Turkse oppositie stapt naar Europees hof
De grootste Turkse oppositiepartij, de CHP, heeft dinsdag bij het Europees Hof voor de Rechten van de Mens (EHRM) bezwaar aangetekend tegen het referendum in april over de invoering van een presidentieel systeem. „Het referendum heeft in hoge mate zijn legitimiteit verloren”, zei partijvoorzitter Kemal Kilicdaroglu.
De Turken stemden op 16 april met een krappe meerderheid voor een vergaande uitbreiding van de macht van president Erdogan. De uitslag is omstreden. De CHP en de pro-Koerdische HDP hebben de islamitisch-conservatieve regering beschuldigd van stembusfraude. De kiescommissie heeft verzoeken van de oppositie om de uitslag ongeldig te verklaren echter afgewezen.

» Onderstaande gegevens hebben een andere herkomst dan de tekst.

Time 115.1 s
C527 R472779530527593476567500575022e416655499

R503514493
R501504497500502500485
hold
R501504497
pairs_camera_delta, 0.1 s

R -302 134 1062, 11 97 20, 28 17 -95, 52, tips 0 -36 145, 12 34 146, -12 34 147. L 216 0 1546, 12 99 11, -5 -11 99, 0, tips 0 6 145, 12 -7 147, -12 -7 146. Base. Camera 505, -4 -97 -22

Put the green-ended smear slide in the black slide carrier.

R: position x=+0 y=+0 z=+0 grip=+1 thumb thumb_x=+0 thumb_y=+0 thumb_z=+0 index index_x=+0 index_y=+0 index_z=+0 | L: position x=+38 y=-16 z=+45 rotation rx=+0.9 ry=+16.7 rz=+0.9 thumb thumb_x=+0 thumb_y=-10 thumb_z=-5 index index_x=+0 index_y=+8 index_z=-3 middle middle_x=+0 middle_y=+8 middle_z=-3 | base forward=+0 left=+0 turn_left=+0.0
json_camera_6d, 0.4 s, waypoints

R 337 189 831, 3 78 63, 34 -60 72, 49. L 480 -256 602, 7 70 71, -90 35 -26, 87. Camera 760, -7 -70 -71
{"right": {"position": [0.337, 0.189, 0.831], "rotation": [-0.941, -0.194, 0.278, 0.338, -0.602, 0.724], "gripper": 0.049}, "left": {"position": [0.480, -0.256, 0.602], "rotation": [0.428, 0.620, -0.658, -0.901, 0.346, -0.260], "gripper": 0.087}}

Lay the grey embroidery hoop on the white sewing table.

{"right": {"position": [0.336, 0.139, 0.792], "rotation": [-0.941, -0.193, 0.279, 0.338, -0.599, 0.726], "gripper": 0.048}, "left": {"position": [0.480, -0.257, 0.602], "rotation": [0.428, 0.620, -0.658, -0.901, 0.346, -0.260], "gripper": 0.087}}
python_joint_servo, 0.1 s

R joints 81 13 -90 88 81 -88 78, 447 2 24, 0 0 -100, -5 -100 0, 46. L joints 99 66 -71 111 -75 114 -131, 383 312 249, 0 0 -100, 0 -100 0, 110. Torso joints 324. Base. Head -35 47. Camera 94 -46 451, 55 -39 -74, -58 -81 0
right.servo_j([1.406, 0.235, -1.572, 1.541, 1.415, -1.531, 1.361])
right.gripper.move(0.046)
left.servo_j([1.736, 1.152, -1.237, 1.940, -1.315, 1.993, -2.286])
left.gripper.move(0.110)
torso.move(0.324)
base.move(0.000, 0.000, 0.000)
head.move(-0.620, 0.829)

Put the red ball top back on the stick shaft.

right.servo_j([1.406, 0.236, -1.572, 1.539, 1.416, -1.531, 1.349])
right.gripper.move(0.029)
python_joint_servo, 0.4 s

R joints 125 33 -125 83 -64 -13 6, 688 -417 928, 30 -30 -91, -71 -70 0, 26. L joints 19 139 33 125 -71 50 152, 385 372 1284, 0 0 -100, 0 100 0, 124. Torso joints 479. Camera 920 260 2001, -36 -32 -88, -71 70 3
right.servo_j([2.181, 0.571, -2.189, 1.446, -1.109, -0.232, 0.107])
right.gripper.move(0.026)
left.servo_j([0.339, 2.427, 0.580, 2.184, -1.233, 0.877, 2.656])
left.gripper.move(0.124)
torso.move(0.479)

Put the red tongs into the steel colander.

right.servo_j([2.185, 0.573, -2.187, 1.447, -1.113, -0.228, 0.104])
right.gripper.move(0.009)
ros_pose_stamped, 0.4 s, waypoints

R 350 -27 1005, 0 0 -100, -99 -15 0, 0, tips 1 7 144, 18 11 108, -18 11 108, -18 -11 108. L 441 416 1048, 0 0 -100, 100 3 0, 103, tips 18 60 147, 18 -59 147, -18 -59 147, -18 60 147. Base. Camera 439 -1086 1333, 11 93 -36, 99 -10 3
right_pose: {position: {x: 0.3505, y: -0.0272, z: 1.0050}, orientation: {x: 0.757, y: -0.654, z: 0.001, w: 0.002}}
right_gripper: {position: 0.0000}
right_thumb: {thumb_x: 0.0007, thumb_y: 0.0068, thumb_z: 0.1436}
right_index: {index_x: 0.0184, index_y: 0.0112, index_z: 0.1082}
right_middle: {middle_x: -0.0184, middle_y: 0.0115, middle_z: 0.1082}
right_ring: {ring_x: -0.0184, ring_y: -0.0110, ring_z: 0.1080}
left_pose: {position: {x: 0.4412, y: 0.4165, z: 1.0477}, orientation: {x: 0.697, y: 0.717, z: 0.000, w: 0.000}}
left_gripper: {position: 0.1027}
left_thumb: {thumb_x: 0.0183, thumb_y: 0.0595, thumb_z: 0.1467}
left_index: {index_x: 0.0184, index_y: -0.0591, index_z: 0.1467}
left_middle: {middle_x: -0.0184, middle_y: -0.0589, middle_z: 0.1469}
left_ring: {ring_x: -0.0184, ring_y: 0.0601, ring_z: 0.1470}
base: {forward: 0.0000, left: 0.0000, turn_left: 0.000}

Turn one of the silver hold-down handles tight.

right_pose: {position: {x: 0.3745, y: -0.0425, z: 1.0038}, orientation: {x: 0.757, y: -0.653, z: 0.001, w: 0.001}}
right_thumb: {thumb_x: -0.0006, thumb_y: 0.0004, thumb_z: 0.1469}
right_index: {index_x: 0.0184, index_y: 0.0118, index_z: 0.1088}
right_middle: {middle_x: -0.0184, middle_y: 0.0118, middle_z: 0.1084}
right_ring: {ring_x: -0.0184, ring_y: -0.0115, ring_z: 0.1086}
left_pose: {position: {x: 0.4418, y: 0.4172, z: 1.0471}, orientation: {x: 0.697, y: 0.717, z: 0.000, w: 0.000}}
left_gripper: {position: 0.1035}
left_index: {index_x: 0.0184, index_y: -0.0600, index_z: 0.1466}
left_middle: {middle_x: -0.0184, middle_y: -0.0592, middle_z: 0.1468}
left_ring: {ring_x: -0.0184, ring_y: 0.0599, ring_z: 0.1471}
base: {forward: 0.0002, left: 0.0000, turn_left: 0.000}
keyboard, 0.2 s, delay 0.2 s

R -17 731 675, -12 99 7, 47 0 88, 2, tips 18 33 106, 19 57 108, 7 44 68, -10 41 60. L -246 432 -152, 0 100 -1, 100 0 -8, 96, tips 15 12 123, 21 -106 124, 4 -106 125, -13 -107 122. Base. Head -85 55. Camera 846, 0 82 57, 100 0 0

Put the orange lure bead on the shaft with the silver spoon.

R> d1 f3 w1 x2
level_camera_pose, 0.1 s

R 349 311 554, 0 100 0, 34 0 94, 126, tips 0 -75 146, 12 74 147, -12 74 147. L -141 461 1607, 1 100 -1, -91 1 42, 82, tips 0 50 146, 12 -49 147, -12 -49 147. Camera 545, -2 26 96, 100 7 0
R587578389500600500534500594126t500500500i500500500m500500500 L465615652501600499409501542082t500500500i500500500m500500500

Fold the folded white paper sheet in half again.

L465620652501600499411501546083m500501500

CHP-woordvoerder Bülent Tezcan zei dat beslissingen van de verkiezingsautoriteit niet aangevochten kunnen worden. „Wij kunnen ons recht niet voor de rechter opeisen”, zei hij. In de klacht bij het EHRM stelt de partij dat het belemmeren van de rechtsgang in Turkije in strijd is met de Europese mensenrechtenconventie. Voorts zegt de CHP dat het recht op vereniging en de vrijheid van meningsuiting zijn ingeperkt.